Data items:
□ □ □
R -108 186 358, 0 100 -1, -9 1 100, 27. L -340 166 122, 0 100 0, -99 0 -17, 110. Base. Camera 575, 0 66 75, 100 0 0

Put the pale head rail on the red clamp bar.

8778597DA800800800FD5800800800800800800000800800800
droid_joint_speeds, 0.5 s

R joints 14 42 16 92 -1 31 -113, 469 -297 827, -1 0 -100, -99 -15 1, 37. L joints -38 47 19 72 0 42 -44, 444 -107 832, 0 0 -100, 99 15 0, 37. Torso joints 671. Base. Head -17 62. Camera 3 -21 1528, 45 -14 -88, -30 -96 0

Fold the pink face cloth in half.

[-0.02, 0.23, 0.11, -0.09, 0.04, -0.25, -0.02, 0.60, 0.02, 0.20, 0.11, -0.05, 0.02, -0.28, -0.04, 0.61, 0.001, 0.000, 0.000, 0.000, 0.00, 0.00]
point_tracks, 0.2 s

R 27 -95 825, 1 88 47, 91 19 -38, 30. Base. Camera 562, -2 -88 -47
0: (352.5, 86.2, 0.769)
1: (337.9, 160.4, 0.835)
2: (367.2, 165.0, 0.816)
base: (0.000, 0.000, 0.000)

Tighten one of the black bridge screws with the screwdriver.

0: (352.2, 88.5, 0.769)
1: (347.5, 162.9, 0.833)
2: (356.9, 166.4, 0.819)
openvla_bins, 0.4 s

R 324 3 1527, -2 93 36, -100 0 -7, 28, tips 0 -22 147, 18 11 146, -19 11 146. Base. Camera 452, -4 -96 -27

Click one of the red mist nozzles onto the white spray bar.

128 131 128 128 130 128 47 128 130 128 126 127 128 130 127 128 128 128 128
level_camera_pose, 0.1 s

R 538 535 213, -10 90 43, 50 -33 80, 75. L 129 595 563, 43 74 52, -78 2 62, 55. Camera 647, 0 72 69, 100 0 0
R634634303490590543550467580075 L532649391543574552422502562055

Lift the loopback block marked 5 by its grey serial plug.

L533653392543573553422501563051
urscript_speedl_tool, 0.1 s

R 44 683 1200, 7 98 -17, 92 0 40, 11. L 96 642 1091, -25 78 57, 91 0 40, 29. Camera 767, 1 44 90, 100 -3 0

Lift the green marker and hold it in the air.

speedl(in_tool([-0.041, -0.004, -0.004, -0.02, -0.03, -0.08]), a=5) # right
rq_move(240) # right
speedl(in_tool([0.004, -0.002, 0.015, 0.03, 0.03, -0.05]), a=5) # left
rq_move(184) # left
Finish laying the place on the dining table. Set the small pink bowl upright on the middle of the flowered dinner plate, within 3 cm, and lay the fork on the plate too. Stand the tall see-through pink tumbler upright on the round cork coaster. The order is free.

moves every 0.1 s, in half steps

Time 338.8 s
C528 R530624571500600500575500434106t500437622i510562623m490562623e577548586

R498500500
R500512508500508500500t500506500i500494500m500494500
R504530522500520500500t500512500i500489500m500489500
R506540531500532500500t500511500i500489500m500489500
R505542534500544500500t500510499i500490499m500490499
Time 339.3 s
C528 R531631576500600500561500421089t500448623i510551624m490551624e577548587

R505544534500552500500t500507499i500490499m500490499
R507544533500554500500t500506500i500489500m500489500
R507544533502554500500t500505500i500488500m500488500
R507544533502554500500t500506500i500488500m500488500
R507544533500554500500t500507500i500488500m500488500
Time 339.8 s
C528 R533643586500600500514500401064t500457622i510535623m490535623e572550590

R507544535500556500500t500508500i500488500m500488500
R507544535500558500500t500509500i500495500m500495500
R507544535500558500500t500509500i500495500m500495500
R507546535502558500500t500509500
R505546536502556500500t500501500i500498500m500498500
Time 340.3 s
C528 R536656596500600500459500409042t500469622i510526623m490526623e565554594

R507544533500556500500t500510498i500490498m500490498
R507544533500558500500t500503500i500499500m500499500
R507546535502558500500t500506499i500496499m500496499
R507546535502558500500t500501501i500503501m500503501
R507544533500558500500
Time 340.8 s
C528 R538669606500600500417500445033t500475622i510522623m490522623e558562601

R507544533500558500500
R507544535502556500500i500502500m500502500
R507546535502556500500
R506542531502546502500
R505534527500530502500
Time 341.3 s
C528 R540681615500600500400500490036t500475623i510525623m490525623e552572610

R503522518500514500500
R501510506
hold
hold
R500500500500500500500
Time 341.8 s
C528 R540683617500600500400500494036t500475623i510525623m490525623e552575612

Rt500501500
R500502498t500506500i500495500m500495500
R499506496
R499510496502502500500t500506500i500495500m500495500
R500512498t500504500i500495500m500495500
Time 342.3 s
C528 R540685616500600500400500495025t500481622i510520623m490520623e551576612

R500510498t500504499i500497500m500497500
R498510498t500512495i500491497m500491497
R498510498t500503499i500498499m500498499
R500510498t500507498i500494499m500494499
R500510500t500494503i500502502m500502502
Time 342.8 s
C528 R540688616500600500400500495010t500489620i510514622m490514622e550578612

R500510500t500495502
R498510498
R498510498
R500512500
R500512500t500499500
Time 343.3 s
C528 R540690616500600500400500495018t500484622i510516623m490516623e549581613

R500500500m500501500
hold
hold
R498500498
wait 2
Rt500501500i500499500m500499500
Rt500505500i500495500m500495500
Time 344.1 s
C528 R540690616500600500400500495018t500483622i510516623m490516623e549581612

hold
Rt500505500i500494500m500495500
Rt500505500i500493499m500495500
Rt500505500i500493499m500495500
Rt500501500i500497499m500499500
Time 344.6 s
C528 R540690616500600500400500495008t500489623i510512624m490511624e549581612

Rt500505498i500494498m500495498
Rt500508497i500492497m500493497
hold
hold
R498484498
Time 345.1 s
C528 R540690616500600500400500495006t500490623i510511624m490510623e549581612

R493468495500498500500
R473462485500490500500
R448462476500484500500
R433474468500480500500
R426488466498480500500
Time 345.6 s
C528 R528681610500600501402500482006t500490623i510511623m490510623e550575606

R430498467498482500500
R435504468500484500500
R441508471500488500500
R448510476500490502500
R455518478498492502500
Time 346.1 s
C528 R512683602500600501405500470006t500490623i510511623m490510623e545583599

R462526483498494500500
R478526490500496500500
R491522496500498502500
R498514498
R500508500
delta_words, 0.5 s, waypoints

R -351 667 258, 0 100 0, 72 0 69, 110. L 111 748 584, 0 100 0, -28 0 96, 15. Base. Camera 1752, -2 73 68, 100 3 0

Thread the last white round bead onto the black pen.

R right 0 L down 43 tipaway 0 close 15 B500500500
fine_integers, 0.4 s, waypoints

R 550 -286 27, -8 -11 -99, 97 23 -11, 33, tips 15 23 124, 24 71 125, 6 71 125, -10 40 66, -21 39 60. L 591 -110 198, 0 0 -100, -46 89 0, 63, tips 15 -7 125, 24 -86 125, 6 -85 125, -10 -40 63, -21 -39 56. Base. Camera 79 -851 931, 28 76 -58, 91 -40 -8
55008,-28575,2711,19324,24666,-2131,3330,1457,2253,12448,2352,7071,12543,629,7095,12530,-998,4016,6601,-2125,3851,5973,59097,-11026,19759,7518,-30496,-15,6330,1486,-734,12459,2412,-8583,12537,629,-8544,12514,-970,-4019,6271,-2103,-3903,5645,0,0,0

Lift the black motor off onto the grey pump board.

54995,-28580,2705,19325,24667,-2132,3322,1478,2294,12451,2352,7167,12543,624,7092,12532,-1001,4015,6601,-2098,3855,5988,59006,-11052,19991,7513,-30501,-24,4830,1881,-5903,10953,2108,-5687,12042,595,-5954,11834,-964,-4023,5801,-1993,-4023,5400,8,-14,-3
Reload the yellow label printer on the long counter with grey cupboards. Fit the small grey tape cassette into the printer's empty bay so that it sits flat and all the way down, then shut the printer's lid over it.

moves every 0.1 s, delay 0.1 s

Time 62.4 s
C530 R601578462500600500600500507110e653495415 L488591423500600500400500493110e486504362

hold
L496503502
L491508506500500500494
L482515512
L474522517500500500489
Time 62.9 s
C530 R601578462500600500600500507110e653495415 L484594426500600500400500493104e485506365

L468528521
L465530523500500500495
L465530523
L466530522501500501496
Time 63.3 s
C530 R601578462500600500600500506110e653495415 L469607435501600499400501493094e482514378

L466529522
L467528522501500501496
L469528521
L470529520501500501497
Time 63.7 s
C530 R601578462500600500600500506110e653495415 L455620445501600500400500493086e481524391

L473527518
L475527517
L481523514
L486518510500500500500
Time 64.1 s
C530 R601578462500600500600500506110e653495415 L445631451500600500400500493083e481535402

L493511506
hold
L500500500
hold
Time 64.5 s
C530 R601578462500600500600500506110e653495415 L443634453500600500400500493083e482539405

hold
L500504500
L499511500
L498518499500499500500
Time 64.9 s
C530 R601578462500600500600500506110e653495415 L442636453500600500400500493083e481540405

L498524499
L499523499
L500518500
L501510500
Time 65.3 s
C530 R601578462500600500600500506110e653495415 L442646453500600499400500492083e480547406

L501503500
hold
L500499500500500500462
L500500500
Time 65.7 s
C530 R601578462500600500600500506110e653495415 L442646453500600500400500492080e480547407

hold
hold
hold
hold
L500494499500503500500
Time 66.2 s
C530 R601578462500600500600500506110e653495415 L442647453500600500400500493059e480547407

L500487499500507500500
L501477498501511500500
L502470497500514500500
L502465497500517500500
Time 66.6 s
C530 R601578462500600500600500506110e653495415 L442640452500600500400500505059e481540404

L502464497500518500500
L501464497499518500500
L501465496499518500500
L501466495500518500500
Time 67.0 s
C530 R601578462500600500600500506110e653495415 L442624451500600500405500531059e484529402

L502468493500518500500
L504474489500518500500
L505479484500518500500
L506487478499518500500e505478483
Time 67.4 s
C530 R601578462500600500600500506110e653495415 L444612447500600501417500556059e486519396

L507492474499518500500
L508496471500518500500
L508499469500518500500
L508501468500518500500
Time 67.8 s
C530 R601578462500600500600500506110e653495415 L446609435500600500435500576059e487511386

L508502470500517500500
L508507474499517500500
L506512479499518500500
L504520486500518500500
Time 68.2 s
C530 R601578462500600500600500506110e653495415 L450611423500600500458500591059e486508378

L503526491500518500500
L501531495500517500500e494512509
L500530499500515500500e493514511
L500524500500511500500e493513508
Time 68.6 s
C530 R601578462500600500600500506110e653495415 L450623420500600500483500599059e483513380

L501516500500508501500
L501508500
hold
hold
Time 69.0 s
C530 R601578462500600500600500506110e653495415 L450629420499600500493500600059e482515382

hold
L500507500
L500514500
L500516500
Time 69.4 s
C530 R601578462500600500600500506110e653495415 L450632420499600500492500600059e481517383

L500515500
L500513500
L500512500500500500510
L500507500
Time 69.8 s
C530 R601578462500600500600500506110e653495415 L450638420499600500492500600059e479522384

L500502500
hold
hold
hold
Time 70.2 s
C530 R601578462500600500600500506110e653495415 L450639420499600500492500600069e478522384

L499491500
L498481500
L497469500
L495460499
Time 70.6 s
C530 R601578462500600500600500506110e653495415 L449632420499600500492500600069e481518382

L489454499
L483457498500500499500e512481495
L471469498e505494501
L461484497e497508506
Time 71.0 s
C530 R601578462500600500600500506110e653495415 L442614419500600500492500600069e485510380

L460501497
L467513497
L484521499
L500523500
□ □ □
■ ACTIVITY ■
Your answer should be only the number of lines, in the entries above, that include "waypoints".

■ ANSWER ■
2